Coinseed conducted its ICO in 2017, raising $1 million by selling its native CSD tokens. Not long after, it would have its first run-in with the NYAG’s office. As Davaasambuu revealed in a blog post announcing the shutdown, the NYAG has been investigating the company since then. However, it was Letitia James—who took over after the investigation had already commenced—who launched a lawsuit against the company in February this year, accusing the company of selling worthless tokens.

This week, James revealed that she had obtained a court order “that continues a mandated pause on the illegal and fraudulent operations of the cryptocurrency trading platform Coinseed, Inc. and puts in place a receiver to ensure the protection of investors’ money going forward.”

The NYAG has appointed Michelle Gitlitz, the global head of Crowell & Moring LLP’s Blockchain and Digital Assets practice, as receiver. She will have special powers to safeguard investments already made on the trading platform.

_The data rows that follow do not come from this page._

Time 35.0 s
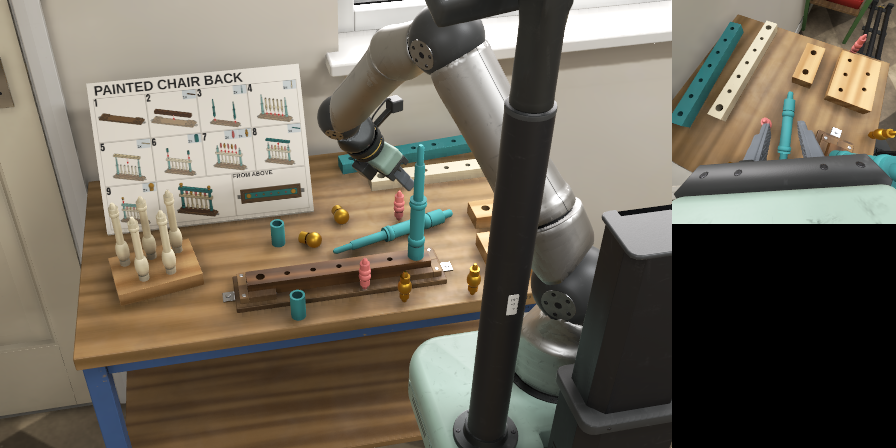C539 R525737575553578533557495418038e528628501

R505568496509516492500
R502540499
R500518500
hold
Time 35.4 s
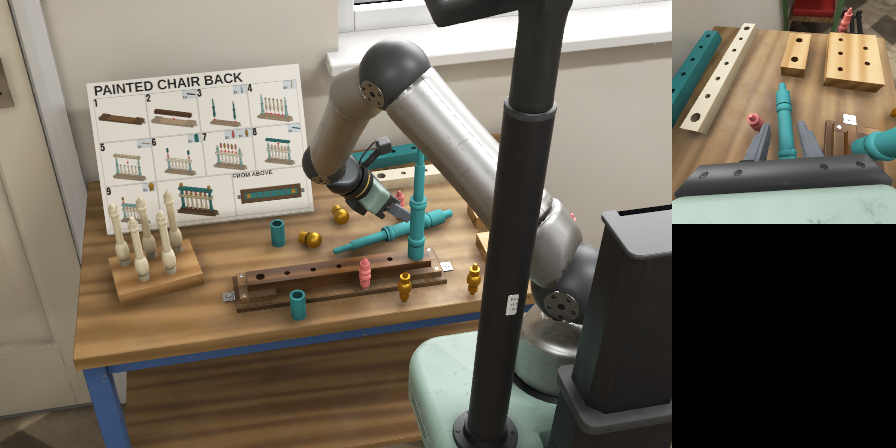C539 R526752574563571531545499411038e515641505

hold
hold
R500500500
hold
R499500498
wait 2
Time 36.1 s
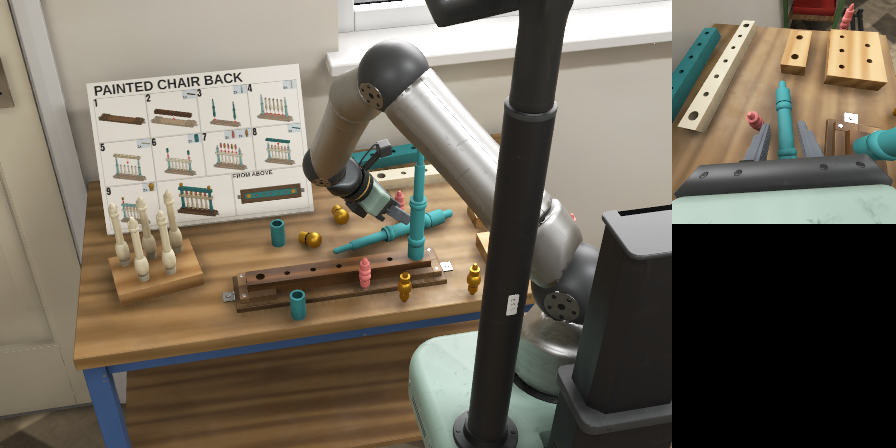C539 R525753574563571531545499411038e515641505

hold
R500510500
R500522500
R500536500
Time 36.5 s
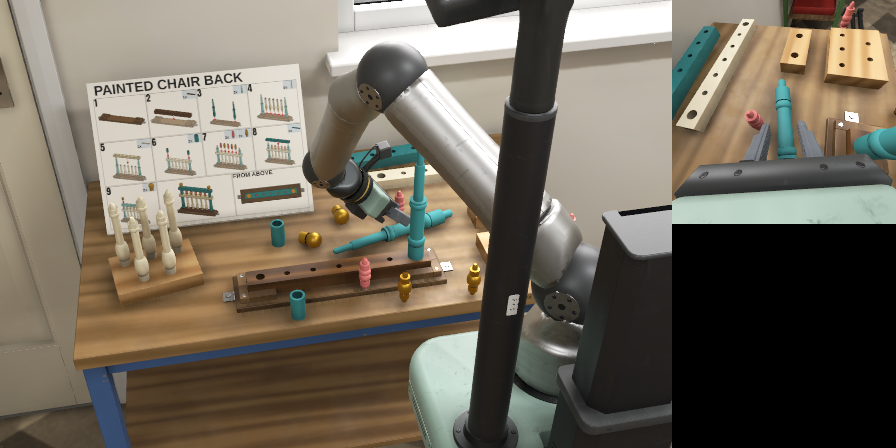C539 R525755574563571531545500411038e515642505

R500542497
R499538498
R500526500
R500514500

James remarked, “We will not allow rogue operators to hold innocent investors’ funds hostage, while they deplete accounts and transfer virtual currency to an offshore, unregulated trading platform. We will continue fighting for the thousands of investors defrauded by Coinseed.”

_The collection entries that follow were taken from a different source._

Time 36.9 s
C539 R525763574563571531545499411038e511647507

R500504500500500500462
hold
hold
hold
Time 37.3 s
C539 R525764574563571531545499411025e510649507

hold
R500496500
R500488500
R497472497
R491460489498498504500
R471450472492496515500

The NYAG further claimed that in the first three months since she filed the lawsuit against Coinseed, more than 170 investors filed complaints, “concerned about protecting their assets due to Coinseed’s fraudulent conduct.”

In its blog post, Coinseed detailed its side of the story, one that it claimed involved malicious and biased charges and investigations. The founder claims that the NYAG had offered to settle and they agreed, only for the regulator to change her mind the next day.

Davaasambuu also tore into the NYAG’s charges that Coinseed is an unregistered broker dealer in New York.

“It’s very laughable since no other cryptocurrency exchanges have become a registered broker-dealer. According to the NYAG, Coinbase, Kraken, and Gemini are all unregistered broker-dealers since they don’t have any broker-dealer licenses,” he alleged. However, unlike Coinseed, these giants “have enough money to fight in court.”

“Coinseed is a small startup with little money and we couldn’t hire good lawyers to fight them in the court which would cost millions of dollars. We’re not Ripple,” the founder went on, referring to the blockchain payments firm that’s embroiled in a legal battle with the SEC.

Davaasambuu pledged to refund the user funds, revealing that he was interviewing law firms to facilitate the process. Due to the lawsuit, Coinseed has lost access to its banking partners, and as such, the refunds have become a bit more complicated, he explained.

In the most unexpected twist, he revealed that he had created a new ERC-20 token, specifically to protest against NYAG James.

“As for the NYAG Letita James and her cronies, I have created a dedicated token FLJ (F*ck Letita James)… It’ll be listed on various DeFi platforms soon and will be available for trading.”